Tras llegar al acuerdo pensó que había hecho justo lo que su padre quería. Mas en esta ocasión él también lo deseaba

El profesor fue más duro, le exigió que consolidara sus progresos, que convirtiera en rutina los movimientos y posiciones para dedicarse a la elección adecuada del palo y al uso del putter. Ahí radicaba su fracaso, en el green. Hasta que llegaba allí su juego no estaba mal, golpeaba rápido y lejos. Cuando llegaba a la hierba cortita, donde había que ser preciso, le entraba la inseguridad y, al quedarse corto o pasarse, le entraba el miedo a fallar y fallaba.

La mitad del tiempo entrenaba con el putter, aprendió a leer, así llamaba el profesor a ver las inclinaciones y la dirección que había que aplicar para embocar o dejarla dada. Lo consiguió, se convirtió en un virtuoso del green, aquel lugar dejó de tener secretos para él y era donde se encontraba a gusto. Pero este resultado, en vez de ser un éxito, trasladó el miedo y la inseguridad al resto del campo.

El profesor le pidió que no viniese por allí en un mes por lo menos, que se dedicase a otra cosa, a ligar, a hacer el burro… Y eso fue lo que hizo, recuperar a sus amigos, hacer el burro con ellos e intentar ligar. Le gustó su nueva vida, tanto que no veía el momento de volver. Su padre, torpemente, se lo recordó, reafirmando su decisión de abandonar el golf.

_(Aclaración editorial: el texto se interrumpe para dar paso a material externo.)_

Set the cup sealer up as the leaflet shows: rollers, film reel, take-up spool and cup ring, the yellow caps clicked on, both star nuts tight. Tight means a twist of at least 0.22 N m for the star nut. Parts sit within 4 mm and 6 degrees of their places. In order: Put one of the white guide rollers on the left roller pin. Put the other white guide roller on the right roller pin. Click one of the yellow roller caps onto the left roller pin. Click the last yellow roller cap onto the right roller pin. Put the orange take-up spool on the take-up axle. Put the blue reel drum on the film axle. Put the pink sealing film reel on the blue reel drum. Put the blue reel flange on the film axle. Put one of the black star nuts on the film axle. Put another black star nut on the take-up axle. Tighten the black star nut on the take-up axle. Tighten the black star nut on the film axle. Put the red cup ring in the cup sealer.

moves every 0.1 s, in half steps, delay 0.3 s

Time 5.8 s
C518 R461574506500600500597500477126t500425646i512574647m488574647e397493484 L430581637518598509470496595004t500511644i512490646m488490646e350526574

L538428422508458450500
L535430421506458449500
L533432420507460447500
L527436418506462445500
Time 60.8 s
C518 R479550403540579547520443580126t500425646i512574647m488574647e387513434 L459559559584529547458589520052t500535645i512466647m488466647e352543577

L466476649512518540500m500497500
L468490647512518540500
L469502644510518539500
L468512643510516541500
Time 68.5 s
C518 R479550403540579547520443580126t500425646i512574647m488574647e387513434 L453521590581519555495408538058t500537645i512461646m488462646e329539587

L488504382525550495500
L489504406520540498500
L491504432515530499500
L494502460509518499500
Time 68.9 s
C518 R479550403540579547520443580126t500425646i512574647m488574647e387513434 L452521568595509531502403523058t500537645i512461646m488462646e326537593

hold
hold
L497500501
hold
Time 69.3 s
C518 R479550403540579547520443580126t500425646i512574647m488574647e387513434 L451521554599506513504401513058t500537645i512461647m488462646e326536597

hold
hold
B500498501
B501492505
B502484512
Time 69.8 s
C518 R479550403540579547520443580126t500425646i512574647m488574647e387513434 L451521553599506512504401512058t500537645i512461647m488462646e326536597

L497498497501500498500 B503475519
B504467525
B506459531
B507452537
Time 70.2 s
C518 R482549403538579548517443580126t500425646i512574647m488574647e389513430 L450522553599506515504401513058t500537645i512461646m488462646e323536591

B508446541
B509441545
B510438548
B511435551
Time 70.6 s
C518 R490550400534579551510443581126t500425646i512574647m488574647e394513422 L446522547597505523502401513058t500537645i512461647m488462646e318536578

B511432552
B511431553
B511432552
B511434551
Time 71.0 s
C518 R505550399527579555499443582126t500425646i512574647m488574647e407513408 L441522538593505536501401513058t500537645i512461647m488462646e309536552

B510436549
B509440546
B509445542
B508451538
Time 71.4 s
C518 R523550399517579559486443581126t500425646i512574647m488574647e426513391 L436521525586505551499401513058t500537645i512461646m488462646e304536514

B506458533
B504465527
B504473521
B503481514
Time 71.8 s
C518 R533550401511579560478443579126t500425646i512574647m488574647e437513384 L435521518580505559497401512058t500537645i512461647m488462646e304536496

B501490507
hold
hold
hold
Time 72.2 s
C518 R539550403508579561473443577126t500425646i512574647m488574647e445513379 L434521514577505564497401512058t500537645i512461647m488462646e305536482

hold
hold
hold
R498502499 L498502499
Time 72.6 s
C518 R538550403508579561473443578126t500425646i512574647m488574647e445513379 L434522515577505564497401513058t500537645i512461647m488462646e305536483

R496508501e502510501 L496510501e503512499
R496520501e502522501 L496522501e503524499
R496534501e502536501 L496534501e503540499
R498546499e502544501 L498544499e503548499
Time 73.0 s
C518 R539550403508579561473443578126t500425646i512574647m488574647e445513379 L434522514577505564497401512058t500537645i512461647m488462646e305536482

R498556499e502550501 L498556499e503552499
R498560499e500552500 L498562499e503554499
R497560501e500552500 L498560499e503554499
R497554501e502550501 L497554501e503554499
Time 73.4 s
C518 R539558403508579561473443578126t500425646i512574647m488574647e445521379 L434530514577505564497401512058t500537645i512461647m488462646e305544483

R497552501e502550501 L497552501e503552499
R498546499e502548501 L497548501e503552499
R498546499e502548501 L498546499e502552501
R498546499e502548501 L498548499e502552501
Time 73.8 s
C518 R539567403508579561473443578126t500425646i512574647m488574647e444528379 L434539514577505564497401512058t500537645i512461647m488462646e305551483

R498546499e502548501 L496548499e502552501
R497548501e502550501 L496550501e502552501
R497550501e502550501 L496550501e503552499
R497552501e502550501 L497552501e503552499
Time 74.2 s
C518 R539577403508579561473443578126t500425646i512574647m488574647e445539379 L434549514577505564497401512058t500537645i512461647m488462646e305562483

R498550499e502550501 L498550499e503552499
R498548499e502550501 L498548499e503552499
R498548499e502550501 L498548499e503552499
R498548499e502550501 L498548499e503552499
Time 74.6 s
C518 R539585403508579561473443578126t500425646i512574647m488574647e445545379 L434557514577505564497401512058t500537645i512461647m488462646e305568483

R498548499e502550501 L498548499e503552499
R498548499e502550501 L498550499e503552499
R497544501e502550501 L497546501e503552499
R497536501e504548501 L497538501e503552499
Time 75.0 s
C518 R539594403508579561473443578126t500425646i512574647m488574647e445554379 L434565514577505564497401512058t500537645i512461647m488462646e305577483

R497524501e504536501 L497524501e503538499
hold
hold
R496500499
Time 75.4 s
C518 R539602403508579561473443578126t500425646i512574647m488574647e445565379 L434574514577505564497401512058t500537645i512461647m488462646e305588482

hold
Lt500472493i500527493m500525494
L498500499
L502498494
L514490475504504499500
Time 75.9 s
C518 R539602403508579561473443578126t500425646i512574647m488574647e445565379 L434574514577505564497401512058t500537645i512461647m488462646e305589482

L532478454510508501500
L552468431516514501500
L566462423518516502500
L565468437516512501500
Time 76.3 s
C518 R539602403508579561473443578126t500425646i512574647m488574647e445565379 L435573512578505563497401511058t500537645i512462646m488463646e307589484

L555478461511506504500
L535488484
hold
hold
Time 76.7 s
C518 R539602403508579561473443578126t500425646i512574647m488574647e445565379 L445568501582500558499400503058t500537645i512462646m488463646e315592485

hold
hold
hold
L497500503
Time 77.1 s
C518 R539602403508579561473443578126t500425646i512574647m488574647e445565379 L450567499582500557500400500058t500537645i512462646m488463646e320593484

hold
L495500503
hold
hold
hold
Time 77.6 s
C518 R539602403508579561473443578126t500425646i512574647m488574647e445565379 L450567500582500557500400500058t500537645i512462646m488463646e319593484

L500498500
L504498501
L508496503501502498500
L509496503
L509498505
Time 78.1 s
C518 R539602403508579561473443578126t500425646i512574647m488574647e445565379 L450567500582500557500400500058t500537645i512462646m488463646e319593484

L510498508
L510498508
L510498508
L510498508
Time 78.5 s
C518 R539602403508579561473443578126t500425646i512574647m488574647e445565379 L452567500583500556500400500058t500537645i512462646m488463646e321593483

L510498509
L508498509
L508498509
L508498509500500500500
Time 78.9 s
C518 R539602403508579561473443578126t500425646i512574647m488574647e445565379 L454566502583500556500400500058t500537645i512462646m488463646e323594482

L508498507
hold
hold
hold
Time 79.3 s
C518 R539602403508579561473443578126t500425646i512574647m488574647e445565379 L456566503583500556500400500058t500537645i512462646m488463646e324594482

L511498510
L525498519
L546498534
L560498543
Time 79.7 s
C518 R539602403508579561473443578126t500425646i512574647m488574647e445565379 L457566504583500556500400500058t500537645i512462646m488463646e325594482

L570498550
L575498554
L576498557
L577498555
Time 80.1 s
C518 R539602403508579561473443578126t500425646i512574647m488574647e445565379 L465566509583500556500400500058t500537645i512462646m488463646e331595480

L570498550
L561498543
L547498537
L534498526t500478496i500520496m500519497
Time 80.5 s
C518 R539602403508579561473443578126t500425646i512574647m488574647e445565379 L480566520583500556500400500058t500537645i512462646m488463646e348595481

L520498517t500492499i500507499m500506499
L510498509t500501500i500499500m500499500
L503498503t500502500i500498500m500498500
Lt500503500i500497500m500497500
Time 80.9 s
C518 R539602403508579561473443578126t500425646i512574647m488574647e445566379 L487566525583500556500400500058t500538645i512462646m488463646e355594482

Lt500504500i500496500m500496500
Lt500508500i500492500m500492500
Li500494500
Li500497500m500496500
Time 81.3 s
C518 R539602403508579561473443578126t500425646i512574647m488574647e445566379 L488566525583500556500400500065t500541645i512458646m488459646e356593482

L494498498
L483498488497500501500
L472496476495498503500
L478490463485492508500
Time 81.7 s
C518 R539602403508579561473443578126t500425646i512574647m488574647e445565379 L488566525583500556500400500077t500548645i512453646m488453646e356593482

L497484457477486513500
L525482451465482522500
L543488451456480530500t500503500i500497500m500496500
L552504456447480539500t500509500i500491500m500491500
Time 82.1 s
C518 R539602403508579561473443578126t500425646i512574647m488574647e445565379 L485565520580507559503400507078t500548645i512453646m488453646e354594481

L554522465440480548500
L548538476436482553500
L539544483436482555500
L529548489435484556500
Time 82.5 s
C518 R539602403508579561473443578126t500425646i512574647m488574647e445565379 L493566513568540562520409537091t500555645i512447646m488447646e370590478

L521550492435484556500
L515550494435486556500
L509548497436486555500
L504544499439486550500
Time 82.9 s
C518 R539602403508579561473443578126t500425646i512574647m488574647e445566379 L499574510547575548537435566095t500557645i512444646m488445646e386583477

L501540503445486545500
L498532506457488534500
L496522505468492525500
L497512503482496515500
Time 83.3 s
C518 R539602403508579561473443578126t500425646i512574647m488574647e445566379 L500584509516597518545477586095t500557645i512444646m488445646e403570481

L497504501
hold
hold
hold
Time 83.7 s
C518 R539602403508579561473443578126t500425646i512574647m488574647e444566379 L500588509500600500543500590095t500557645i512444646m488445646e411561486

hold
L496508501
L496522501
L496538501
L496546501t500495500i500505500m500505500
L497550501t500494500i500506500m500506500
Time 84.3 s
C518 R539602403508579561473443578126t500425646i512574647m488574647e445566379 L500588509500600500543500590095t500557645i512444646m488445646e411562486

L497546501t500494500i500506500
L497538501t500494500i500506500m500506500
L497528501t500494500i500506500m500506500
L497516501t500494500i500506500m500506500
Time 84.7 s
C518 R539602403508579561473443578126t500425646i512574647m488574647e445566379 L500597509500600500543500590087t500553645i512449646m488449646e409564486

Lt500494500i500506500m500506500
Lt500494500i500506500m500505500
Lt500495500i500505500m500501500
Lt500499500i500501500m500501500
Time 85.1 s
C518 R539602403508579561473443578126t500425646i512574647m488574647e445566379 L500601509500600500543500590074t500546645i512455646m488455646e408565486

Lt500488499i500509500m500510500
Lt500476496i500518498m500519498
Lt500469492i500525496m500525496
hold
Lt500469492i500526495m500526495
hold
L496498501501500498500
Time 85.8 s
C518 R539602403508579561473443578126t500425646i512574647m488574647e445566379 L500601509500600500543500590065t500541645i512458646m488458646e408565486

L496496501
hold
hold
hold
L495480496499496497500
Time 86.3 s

Nunca supo si fue un problema de conciencia o el deseo imperioso de volver a empuñar un palo, el caso es que no paraba de soñar con el golf, se veía en el campo haciendo recorridos perfectos, entregando la tarjeta en la casa club y viendo la reacción del profesor que siempre era la misma: la miraba y se limitaba a soltar «¡humm!».

Inició una cruzada, una misión imposible, la de convencer a sus amigos de lo divertido que podía llegar a ser el golf, de que había que probar más cosas, les invitó a que, por lo menos, pisasen el campo. El caso es que volvió y lo hizo con todos sus amigos, unos protestando, otros llenos de curiosidad. Alquilaron unos palos y se dirigieron al campo de prácticas, se convirtió en su monitor y, cuando algunos estuvieron enganchados y los otros habían dejado de protestar, los puso en manos del profesor.

Volvió, sí, pero con refuerzos.

Salía al campo con ellos, jugaba despreocupado y, sin embargo, su tarjeta era la de sus sueños. Para su sorpresa y la del profesor, sus amigos se empeñaban en hacerlo bien.

-Ya que estamos aquí… – se justificaban.

El profesor estaba encantado por tener tantos alumnos interesados y él bromeaba con pedirle una comisión. Sus amigos dejaron de alquilar los palos y se compraron los propios. Antes quedaban en el bar, ahora quedaban en el campo para dar la clase, hacer un recorrido y acabar comparando tarjetas y comentando las partidas. El que parecía haberse olvidado de él era su padre. ¡Por fin!, pensó. Pero un domingo se presentó al término de la clase con la pretensión de salir al campo con ellos.

Miró al profesor pero éste le hizo un gesto para hacerle entender que no había intervenido en aquello. Miró a sus compañeros que quedaron expectantes. Decidió callar.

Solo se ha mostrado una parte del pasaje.